Frederik Pohl, The Boy Who Would Live Forever (2004), a belated fifth novel in the Heechee series. Intelligent and engagingly told, as always, but very much a book of bits. I sensed this even before checking the copyright page to discover that three chunks, with different protagonists, appeared separately as standalone stories. The overall action starts during the time of book two, Beyond the Blue Event Horizon, and fast-forwards through the rest of the sequence and beyond, thanks to familiar time-dilation effects. There are pleasant characters, such as the 'stovemind' AI who finds haute cuisine the best challenge to his vast processing power, and handles mere trifles like military strategy as a sideline (at one stage delegating it to 293 AI sous-chefs). A villain is recycled from earlier in the sequence, and – like other not terribly convincing bad guys in The Annals of the Heechee – is rather too easily disposed of.
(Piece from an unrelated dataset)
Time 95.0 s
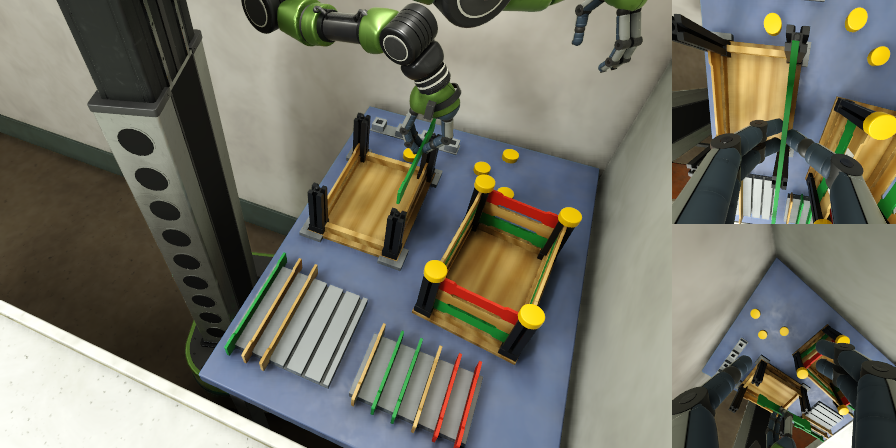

The universe-killing 'Assassins', sinister but no longer regarded as a menace, make one brief, bodeful appearance and then vanish a little unsatisfactorily from the story. A book of bits.

Peter Weston, With Stars In My Eyes: My Adventures in British Fandom (2004): another NESFA Press publication, marking Peter Weston's 2004 Worldcon appearance as fan guest of honour. It's an engaging fannish autobiography of the Briton who founded the long-running Birmingham (UK) SF Group, chaired the 1979 Worldcon in Brighton, and now manufactures the Hugo trophies. Portions appeared in fanzines which have become hard to find; the cumulative effect, despite occasional sloppy punctuation, is greater than the sum of its parts. Our man's informal but hypnotic way with anecdotes transfers effectively from its normal convention-bar habitat to actual paper, with cartoons, graphics, photos, and an index. Secret histories abound, from the 1963 beginning of sexual intercourse – that is, Westonian fan contact – through youthful indiscretions of future sf notables, to the climactic 1979 Brighton Worldcon. I'd have relished this even without the remarkable (considering how late in the timeline I turned up) number of Langford namechecks. Essential reading for connoisseurs of fandom's chequered history.